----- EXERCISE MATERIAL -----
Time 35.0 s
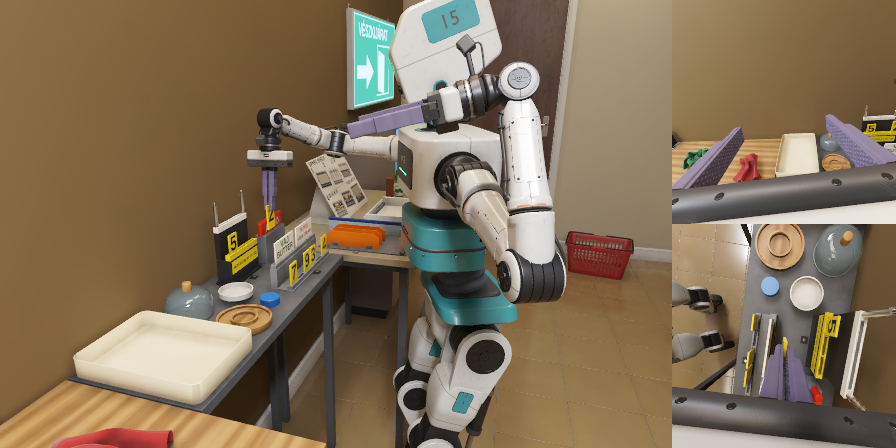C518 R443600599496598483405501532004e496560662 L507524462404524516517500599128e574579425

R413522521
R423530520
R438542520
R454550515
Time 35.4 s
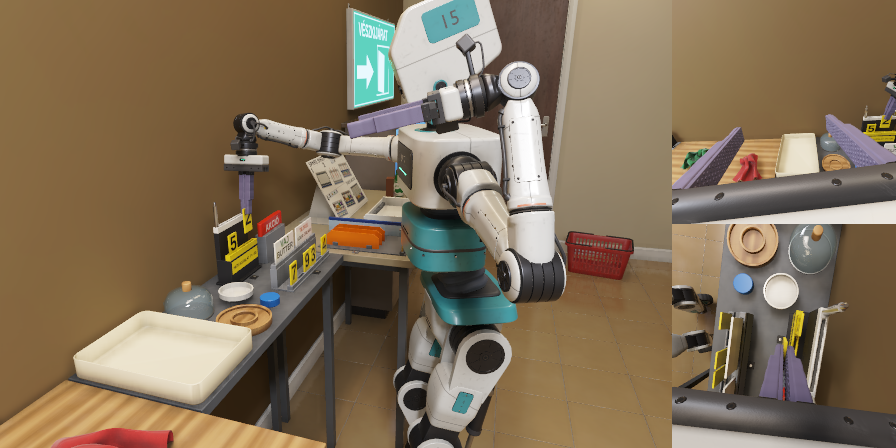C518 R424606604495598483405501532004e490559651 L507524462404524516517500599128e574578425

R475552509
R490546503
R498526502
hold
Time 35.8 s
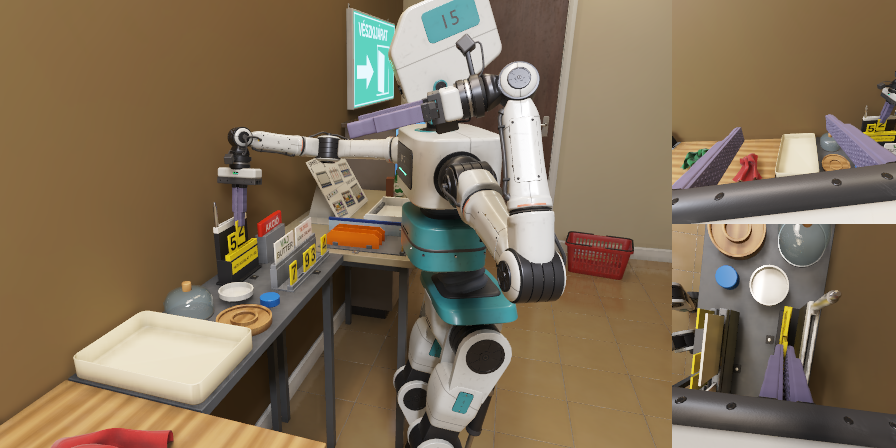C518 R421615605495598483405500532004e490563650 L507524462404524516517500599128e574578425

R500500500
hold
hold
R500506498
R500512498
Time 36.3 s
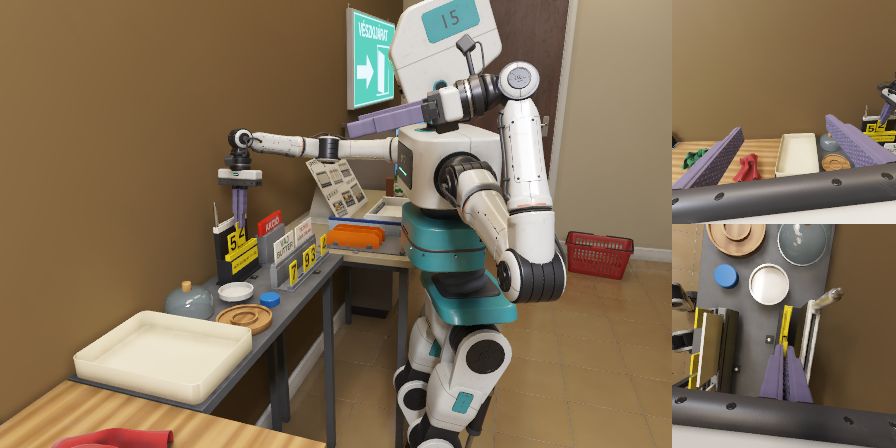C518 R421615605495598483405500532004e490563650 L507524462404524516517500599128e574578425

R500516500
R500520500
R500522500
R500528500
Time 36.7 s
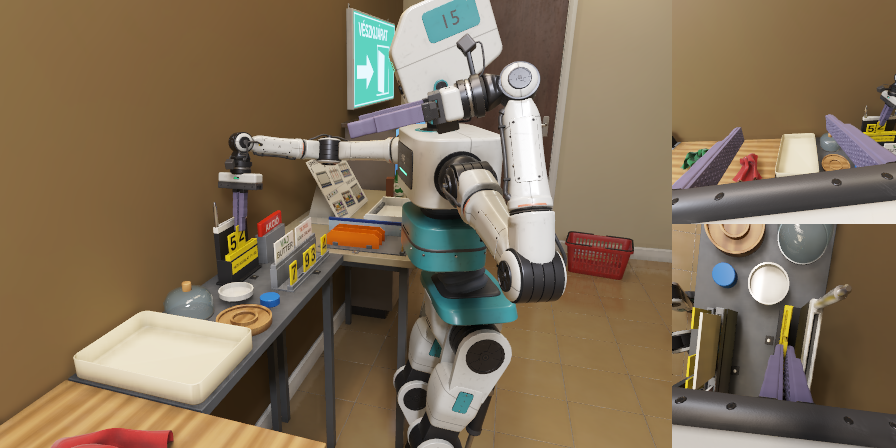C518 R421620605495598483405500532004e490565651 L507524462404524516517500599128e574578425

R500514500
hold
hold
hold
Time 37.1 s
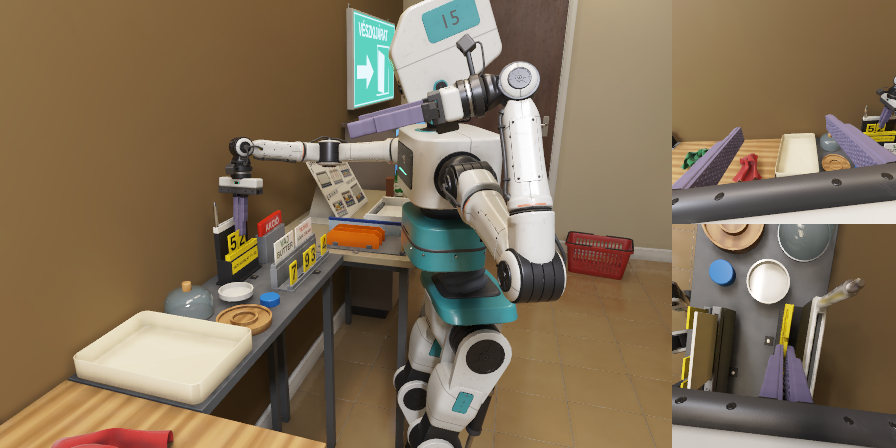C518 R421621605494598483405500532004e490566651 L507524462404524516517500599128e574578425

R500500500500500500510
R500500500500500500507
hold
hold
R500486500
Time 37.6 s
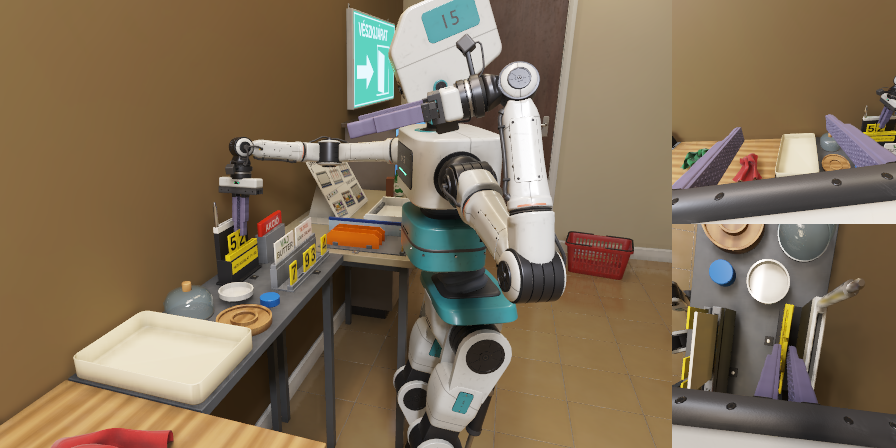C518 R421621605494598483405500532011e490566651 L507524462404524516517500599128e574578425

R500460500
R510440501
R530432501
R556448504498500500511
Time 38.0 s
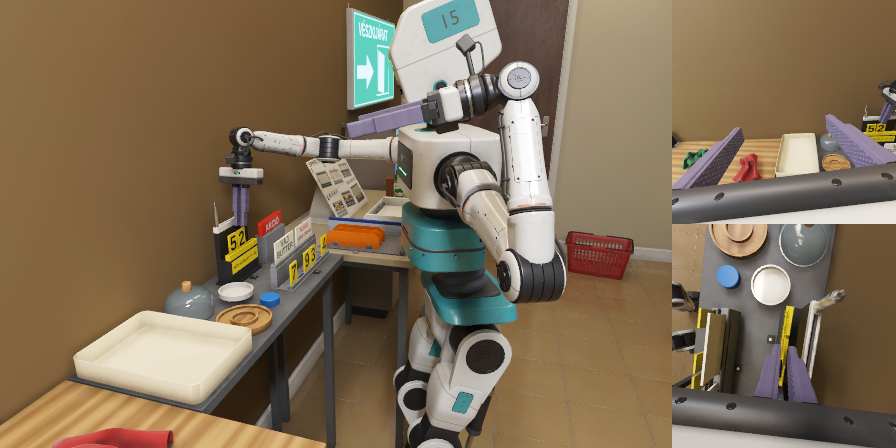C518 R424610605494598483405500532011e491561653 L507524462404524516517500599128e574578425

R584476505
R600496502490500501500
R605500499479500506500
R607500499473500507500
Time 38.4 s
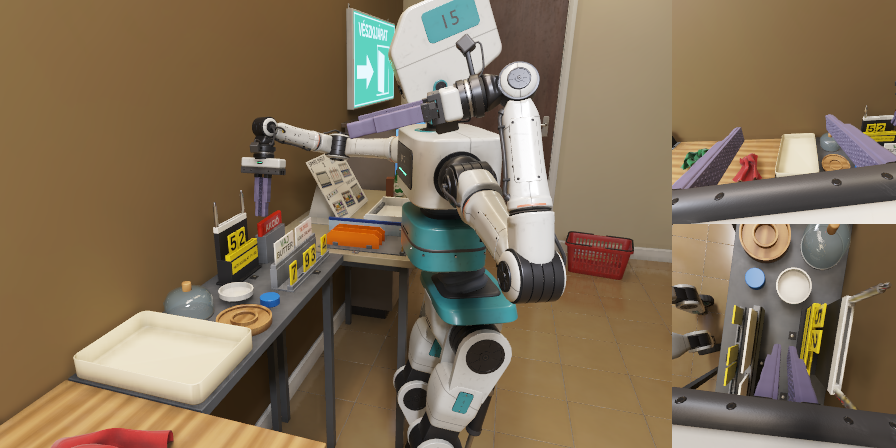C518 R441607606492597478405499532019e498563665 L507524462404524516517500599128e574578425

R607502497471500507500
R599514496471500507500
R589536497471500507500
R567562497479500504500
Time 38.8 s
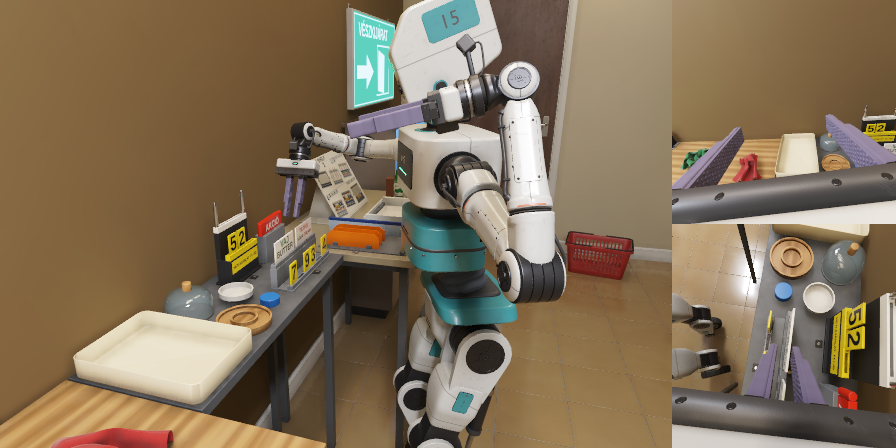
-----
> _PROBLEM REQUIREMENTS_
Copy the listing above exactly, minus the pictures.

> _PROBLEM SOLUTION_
Time 35.0 s
C518 R443600599496598483405501532004e496560662 L507524462404524516517500599128e574579425

R413522521
R423530520
R438542520
R454550515
Time 35.4 s
C518 R424606604495598483405501532004e490559651 L507524462404524516517500599128e574578425

R475552509
R490546503
R498526502
hold
Time 35.8 s
C518 R421615605495598483405500532004e490563650 L507524462404524516517500599128e574578425

R500500500
hold
hold
R500506498
R500512498
Time 36.3 s
C518 R421615605495598483405500532004e490563650 L507524462404524516517500599128e574578425

R500516500
R500520500
R500522500
R500528500
Time 36.7 s
C518 R421620605495598483405500532004e490565651 L507524462404524516517500599128e574578425

R500514500
hold
hold
hold
Time 37.1 s
C518 R421621605494598483405500532004e490566651 L507524462404524516517500599128e574578425

R500500500500500500510
R500500500500500500507
hold
hold
R500486500
Time 37.6 s
C518 R421621605494598483405500532011e490566651 L507524462404524516517500599128e574578425

R500460500
R510440501
R530432501
R556448504498500500511
Time 38.0 s
C518 R424610605494598483405500532011e491561653 L507524462404524516517500599128e574578425

R584476505
R600496502490500501500
R605500499479500506500
R607500499473500507500
Time 38.4 s
C518 R441607606492597478405499532019e498563665 L507524462404524516517500599128e574578425

R607502497471500507500
R599514496471500507500
R589536497471500507500
R567562497479500504500
Time 38.8 s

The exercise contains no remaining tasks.